DR-Arena: an Automated Evaluation Framework for Deep Research Agents
Yiwen Gao | Ruochen Zhao | Yang Deng | Wenxuan Zhang
Proceedings of the 64th Annual Meeting of the Association for Computational Linguistics (Volume 1: Long Papers)
Yiwen Gao | Ruochen Zhao | Yang Deng | Wenxuan Zhang
Proceedings of the 64th Annual Meeting of the Association for Computational Linguistics (Volume 1: Long Papers)
As Large Language Models (LLMs) increasingly operate as Deep Research (DR) Agents capable of autonomous investigation and information synthesis, reliable evaluation of their task performance has become a critical bottleneck. Current benchmarks predominantly rely on static datasets, which suffer from several limitations: limited task generality, temporal misalignment, and data contamination. To address these, we introduce DR-Arena, a fully automated evaluation framework that pushes DR agents to their capability limits through dynamic investigation. DR-Arena constructs real-time Information Trees from fresh web trends to ensure the evaluation rubric is synchronized with the live world state, and employs an automated Examiner to generate structured tasks testing two orthogonal capabilities: Deep reasoning and Wide coverage.

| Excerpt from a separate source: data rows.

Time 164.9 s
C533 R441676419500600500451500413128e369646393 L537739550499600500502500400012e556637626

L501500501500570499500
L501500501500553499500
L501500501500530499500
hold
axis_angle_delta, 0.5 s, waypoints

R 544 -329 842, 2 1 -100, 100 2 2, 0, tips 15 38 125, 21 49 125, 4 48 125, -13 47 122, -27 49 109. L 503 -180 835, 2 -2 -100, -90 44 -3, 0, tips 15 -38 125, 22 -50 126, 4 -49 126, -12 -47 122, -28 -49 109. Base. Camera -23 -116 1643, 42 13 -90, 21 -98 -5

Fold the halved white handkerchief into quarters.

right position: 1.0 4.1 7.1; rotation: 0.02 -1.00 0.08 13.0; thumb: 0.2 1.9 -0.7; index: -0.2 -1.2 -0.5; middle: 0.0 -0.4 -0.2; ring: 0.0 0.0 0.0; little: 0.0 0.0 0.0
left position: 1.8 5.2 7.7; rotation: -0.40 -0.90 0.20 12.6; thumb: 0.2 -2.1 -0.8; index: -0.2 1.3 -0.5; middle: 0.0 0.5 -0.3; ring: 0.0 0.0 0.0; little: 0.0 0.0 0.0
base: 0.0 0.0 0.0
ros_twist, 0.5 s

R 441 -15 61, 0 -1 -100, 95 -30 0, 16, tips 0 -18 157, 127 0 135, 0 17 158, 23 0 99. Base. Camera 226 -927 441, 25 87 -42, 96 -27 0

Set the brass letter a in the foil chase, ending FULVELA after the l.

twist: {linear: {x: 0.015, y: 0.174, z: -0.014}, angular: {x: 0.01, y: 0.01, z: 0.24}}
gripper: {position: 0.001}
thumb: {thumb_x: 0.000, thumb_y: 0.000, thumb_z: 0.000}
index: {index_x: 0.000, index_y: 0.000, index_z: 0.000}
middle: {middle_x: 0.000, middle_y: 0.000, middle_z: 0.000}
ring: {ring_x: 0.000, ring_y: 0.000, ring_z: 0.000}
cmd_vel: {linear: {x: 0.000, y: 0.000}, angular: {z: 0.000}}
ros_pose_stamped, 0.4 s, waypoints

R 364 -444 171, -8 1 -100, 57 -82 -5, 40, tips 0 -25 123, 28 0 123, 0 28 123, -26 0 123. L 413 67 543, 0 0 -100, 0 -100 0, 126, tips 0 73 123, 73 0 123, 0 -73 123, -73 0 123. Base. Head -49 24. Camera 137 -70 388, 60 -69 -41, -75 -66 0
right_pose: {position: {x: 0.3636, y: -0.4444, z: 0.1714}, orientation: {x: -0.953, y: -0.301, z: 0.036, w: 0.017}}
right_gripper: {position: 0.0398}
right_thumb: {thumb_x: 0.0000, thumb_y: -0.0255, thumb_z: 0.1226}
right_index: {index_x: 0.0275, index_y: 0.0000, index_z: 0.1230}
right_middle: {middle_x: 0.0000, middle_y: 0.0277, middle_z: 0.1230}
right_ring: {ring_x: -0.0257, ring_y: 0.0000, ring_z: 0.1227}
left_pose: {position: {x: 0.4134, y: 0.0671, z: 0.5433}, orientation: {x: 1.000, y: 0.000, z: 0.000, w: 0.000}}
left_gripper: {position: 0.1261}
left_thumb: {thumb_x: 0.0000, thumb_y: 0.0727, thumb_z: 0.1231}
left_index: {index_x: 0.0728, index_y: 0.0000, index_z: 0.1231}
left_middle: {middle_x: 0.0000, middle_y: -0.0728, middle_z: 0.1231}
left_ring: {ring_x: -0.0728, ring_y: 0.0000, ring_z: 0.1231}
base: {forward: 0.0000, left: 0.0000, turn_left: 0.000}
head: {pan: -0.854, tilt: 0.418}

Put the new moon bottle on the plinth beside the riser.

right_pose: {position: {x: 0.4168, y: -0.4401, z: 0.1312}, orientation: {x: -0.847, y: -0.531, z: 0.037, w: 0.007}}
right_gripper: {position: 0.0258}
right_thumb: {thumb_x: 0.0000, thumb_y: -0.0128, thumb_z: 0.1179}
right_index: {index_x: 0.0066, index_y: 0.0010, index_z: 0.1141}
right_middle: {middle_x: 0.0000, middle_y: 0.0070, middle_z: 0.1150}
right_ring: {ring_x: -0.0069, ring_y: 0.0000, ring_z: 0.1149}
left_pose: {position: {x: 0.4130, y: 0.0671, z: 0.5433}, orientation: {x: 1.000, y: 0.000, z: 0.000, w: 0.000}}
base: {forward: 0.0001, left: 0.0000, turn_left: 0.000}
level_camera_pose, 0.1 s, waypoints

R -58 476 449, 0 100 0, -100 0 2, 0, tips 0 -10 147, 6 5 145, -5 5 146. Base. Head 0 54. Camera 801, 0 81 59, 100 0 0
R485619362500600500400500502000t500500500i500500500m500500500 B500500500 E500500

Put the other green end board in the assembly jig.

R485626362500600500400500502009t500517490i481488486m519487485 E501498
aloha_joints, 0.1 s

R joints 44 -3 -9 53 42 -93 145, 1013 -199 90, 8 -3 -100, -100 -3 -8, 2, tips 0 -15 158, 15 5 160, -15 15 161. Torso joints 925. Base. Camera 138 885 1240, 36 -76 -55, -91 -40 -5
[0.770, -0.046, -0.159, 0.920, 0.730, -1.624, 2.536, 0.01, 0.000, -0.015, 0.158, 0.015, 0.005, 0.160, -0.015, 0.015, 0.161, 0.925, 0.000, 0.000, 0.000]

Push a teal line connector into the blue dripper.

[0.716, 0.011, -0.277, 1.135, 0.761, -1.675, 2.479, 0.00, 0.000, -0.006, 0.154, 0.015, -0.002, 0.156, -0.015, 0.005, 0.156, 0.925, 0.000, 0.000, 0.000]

DR-Arena further adopts Adaptive Evolvement Loop, a state-machine controller that dynamically escalates task complexity based on real-time performance, demanding deeper deduction or wider aggregation until a decisive capability boundary emerges. Experiments with six advanced DR agents demonstrate that DR-Arena achieves a Spearman correlation of 0.94 with the LMSYS Search Arena leaderboard. This represents state-of-the-art alignment with human preferences without any manual efforts, validating DR-Arena as a reliable alternative for costly human adjudication.